The bulk of the available research points to butyrate production – and the resistant starch consumption that promotes it – as protective against colon cancer. Plus, eating resistant starch can protect against some of the risk factors linked to colon cancer:
If those risk factors have a causative relationship to colon cancer (and even if they don’t, it’s nice to not have IBD or a lot of visceral belly fat) eating resistant starch should improve resistance.
However, there is some contradictory evidence. There may be different rules for people with cancer.
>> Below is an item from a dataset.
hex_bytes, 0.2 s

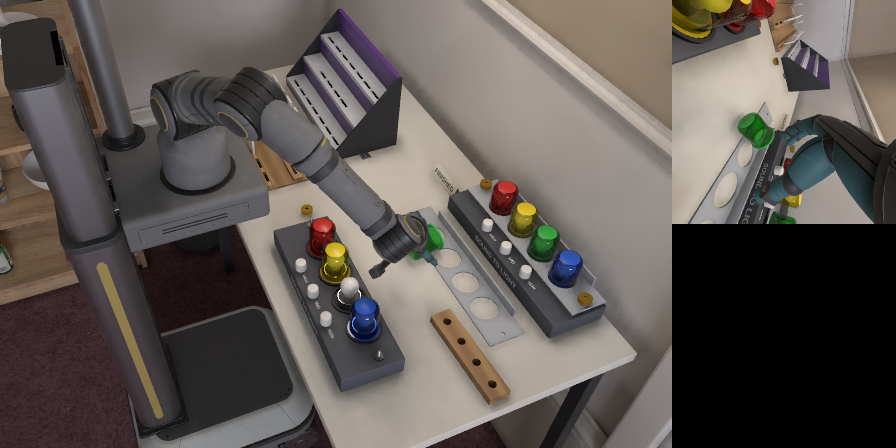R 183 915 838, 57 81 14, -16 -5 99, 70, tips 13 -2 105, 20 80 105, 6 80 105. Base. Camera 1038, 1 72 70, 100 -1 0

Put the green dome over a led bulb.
The same thing that could prevent cancer - butyrate/RS - might exacerbate existing tumors.
A 2007 review paper looked at this apparent “butyrate paradox,” (PDF) finding that “time at which the colorectal lesions (early vs. late stage) are exposed to fiber/butyrate are all factors that may influence the protective role of fiber against CRC.” A few of their other findings:
  • In early adenomas/polyps/benign colonic tumors, butyrate is highly protective, inhibiting growth and development into carcinomas.
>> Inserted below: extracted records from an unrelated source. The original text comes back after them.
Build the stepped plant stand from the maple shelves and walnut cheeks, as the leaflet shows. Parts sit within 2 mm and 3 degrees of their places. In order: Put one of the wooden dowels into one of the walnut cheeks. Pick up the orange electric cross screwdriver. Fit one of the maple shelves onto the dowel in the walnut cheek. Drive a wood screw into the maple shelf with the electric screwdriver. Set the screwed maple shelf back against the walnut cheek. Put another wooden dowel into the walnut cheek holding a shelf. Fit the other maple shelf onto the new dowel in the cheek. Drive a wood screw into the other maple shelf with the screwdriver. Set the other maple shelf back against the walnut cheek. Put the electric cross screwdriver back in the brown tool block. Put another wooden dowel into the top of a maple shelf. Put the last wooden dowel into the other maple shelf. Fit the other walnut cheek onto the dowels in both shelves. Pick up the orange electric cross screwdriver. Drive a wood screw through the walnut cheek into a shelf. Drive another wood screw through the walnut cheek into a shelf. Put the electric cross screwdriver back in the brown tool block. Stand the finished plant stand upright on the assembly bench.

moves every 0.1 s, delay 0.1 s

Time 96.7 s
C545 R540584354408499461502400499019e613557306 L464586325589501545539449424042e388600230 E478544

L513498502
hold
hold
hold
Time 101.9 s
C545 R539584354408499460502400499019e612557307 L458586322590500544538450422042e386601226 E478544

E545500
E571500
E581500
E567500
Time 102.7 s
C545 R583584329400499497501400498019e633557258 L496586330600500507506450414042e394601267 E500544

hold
  • Chronic, low levels of butyrate exposure might be inadequate for protection and actually select for cancer cells that are resistant to the inhibitory effects of butyrate. Thus, if early adenomas are exposed to low butyrate levels, they can become butyrate-resistant (malignant) carcinomas if allowed to progress. “Go big or go home.”
  • Most human colon cancer lines are greatly inhibited by butyrate infusion, but some are far more resistant to its effects.
  • Butyrate/resistant starch is probably best at inhibiting the early stages of tumor development and less effective in later stages.
From my reading of the research, resistant starch (and the resultant butyrate) has an overall beneficial, preventive effect on colon cancer risk. That relationship may change or become more complicated in advanced colon cancer, and the story may be entirely different for people carrying the MSH2 mutation from today’s highlighted study, but that remains to be seen. For now, I’m still incorporating RS into my diet.
If you’re worried, ask your doctor about getting an MSH2 status test. And review your family history of cancer. Was it colon? Was it a DNA repair mismatch-related case? Even if you do have the MSH2 mutation and a family history of Lynch Syndrome, don’t fear fermentable fibers, resistant starches, and butyrate. Your colonic cells run on butyrate. It’s their primary energy source. And all the other myriad benefits of prebiotics remain relevant. Besides, this is one study. It’s not proof or confirmation of anything. Not yet.